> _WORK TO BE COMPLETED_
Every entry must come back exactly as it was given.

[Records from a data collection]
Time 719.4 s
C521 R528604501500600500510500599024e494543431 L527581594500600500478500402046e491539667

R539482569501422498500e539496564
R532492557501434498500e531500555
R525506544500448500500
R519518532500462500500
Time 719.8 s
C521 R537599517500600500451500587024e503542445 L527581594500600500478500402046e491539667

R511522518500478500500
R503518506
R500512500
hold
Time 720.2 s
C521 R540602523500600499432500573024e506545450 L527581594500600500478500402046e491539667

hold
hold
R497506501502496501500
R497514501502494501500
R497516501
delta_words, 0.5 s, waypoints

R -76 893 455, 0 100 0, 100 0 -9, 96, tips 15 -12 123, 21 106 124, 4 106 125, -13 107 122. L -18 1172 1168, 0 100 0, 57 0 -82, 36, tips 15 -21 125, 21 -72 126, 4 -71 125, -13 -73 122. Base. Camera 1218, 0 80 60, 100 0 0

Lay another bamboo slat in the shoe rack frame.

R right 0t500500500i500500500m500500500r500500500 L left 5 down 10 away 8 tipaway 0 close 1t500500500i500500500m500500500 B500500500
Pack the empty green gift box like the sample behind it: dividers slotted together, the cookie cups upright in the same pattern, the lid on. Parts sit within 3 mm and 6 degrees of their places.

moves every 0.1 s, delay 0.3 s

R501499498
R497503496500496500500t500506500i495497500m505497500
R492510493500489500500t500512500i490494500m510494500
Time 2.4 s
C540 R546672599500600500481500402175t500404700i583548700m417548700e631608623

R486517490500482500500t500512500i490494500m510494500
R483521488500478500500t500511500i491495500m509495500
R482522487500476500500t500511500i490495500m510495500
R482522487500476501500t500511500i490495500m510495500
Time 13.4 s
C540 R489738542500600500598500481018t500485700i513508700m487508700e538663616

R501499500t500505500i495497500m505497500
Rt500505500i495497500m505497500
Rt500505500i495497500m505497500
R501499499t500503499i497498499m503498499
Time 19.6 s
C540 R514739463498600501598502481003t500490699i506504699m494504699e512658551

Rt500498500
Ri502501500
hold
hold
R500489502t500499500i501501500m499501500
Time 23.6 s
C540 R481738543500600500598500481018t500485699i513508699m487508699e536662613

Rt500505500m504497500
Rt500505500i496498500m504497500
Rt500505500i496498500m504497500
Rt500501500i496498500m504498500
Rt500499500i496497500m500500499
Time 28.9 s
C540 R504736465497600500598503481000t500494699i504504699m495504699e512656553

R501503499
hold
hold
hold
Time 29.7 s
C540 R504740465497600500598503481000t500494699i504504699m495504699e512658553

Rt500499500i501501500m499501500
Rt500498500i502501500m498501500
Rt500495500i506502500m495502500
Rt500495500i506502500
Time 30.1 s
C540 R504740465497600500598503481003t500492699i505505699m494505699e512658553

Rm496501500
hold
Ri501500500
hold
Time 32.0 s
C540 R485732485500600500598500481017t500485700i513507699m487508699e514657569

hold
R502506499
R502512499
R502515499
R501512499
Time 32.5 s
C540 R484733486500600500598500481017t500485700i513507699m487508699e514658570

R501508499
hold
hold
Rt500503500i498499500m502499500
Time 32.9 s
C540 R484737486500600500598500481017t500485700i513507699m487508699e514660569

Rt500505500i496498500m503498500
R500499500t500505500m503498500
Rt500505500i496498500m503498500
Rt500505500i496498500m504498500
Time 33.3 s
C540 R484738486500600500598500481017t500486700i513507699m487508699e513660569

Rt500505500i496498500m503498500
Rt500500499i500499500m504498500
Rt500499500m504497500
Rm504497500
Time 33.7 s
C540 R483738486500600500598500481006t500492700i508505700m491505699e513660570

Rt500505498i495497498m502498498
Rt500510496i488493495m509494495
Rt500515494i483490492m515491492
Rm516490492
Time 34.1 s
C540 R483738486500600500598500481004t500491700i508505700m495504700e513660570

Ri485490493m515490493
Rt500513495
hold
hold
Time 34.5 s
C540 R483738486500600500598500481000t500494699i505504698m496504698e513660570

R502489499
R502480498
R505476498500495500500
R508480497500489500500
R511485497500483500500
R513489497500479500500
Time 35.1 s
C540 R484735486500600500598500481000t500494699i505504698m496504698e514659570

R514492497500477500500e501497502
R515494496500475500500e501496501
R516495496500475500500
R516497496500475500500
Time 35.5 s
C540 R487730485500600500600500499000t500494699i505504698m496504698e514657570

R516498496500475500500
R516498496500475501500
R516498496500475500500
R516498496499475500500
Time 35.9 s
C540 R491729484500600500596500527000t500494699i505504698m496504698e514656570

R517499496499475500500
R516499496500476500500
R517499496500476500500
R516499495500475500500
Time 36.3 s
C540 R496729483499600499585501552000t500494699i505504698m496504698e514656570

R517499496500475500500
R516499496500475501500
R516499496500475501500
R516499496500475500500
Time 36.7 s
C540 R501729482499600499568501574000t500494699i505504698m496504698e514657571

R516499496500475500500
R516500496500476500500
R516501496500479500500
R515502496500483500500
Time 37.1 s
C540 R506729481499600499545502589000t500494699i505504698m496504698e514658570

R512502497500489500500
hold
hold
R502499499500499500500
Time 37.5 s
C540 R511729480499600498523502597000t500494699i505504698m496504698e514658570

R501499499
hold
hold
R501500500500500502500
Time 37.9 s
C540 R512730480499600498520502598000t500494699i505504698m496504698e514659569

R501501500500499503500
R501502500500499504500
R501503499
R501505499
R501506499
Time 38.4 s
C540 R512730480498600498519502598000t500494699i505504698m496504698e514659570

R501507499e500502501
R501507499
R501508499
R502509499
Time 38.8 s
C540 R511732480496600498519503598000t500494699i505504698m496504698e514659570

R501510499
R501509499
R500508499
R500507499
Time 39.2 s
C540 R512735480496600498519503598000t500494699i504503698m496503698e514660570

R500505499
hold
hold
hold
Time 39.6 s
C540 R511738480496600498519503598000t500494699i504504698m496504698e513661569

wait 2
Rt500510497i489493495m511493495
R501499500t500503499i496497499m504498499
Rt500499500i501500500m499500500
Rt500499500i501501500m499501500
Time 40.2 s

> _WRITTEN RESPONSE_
Time 719.4 s
C521 R528604501500600500510500599024e494543431 L527581594500600500478500402046e491539667

R539482569501422498500e539496564
R532492557501434498500e531500555
R525506544500448500500
R519518532500462500500
Time 719.8 s
C521 R537599517500600500451500587024e503542445 L527581594500600500478500402046e491539667

R511522518500478500500
R503518506
R500512500
hold
Time 720.2 s
C521 R540602523500600499432500573024e506545450 L527581594500600500478500402046e491539667

hold
hold
R497506501502496501500
R497514501502494501500
R497516501
delta_words, 0.5 s, waypoints

R -76 893 455, 0 100 0, 100 0 -9, 96, tips 15 -12 123, 21 106 124, 4 106 125, -13 107 122. L -18 1172 1168, 0 100 0, 57 0 -82, 36, tips 15 -21 125, 21 -72 126, 4 -71 125, -13 -73 122. Base. Camera 1218, 0 80 60, 100 0 0

Lay another bamboo slat in the shoe rack frame.

R right 0t500500500i500500500m500500500r500500500 L left 5 down 10 away 8 tipaway 0 close 1t500500500i500500500m500500500 B500500500
Pack the empty green gift box like the sample behind it: dividers slotted together, the cookie cups upright in the same pattern, the lid on. Parts sit within 3 mm and 6 degrees of their places.

moves every 0.1 s, delay 0.3 s

R501499498
R497503496500496500500t500506500i495497500m505497500
R492510493500489500500t500512500i490494500m510494500
Time 2.4 s
C540 R546672599500600500481500402175t500404700i583548700m417548700e631608623

R486517490500482500500t500512500i490494500m510494500
R483521488500478500500t500511500i491495500m509495500
R482522487500476500500t500511500i490495500m510495500
R482522487500476501500t500511500i490495500m510495500
Time 13.4 s
C540 R489738542500600500598500481018t500485700i513508700m487508700e538663616

R501499500t500505500i495497500m505497500
Rt500505500i495497500m505497500
Rt500505500i495497500m505497500
R501499499t500503499i497498499m503498499
Time 19.6 s
C540 R514739463498600501598502481003t500490699i506504699m494504699e512658551

Rt500498500
Ri502501500
hold
hold
R500489502t500499500i501501500m499501500
Time 23.6 s
C540 R481738543500600500598500481018t500485699i513508699m487508699e536662613

Rt500505500m504497500
Rt500505500i496498500m504497500
Rt500505500i496498500m504497500
Rt500501500i496498500m504498500
Rt500499500i496497500m500500499
Time 28.9 s
C540 R504736465497600500598503481000t500494699i504504699m495504699e512656553

R501503499
hold
hold
hold
Time 29.7 s
C540 R504740465497600500598503481000t500494699i504504699m495504699e512658553

Rt500499500i501501500m499501500
Rt500498500i502501500m498501500
Rt500495500i506502500m495502500
Rt500495500i506502500
Time 30.1 s
C540 R504740465497600500598503481003t500492699i505505699m494505699e512658553

Rm496501500
hold
Ri501500500
hold
Time 32.0 s
C540 R485732485500600500598500481017t500485700i513507699m487508699e514657569

hold
R502506499
R502512499
R502515499
R501512499
Time 32.5 s
C540 R484733486500600500598500481017t500485700i513507699m487508699e514658570

R501508499
hold
hold
Rt500503500i498499500m502499500
Time 32.9 s
C540 R484737486500600500598500481017t500485700i513507699m487508699e514660569

Rt500505500i496498500m503498500
R500499500t500505500m503498500
Rt500505500i496498500m503498500
Rt500505500i496498500m504498500
Time 33.3 s
C540 R484738486500600500598500481017t500486700i513507699m487508699e513660569

Rt500505500i496498500m503498500
Rt500500499i500499500m504498500
Rt500499500m504497500
Rm504497500
Time 33.7 s
C540 R483738486500600500598500481006t500492700i508505700m491505699e513660570

Rt500505498i495497498m502498498
Rt500510496i488493495m509494495
Rt500515494i483490492m515491492
Rm516490492
Time 34.1 s
C540 R483738486500600500598500481004t500491700i508505700m495504700e513660570

Ri485490493m515490493
Rt500513495
hold
hold
Time 34.5 s
C540 R483738486500600500598500481000t500494699i505504698m496504698e513660570

R502489499
R502480498
R505476498500495500500
R508480497500489500500
R511485497500483500500
R513489497500479500500
Time 35.1 s
C540 R484735486500600500598500481000t500494699i505504698m496504698e514659570

R514492497500477500500e501497502
R515494496500475500500e501496501
R516495496500475500500
R516497496500475500500
Time 35.5 s
C540 R487730485500600500600500499000t500494699i505504698m496504698e514657570

R516498496500475500500
R516498496500475501500
R516498496500475500500
R516498496499475500500
Time 35.9 s
C540 R491729484500600500596500527000t500494699i505504698m496504698e514656570

R517499496499475500500
R516499496500476500500
R517499496500476500500
R516499495500475500500
Time 36.3 s
C540 R496729483499600499585501552000t500494699i505504698m496504698e514656570

R517499496500475500500
R516499496500475501500
R516499496500475501500
R516499496500475500500
Time 36.7 s
C540 R501729482499600499568501574000t500494699i505504698m496504698e514657571

R516499496500475500500
R516500496500476500500
R516501496500479500500
R515502496500483500500
Time 37.1 s
C540 R506729481499600499545502589000t500494699i505504698m496504698e514658570

R512502497500489500500
hold
hold
R502499499500499500500
Time 37.5 s
C540 R511729480499600498523502597000t500494699i505504698m496504698e514658570

R501499499
hold
hold
R501500500500500502500
Time 37.9 s
C540 R512730480499600498520502598000t500494699i505504698m496504698e514659569

R501501500500499503500
R501502500500499504500
R501503499
R501505499
R501506499
Time 38.4 s
C540 R512730480498600498519502598000t500494699i505504698m496504698e514659570

R501507499e500502501
R501507499
R501508499
R502509499
Time 38.8 s
C540 R511732480496600498519503598000t500494699i505504698m496504698e514659570

R501510499
R501509499
R500508499
R500507499
Time 39.2 s
C540 R512735480496600498519503598000t500494699i504503698m496503698e514660570

R500505499
hold
hold
hold
Time 39.6 s
C540 R511738480496600498519503598000t500494699i504504698m496504698e513661569

wait 2
Rt500510497i489493495m511493495
R501499500t500503499i496497499m504498499
Rt500499500i501500500m499500500
Rt500499500i501501500m499501500
Time 40.2 s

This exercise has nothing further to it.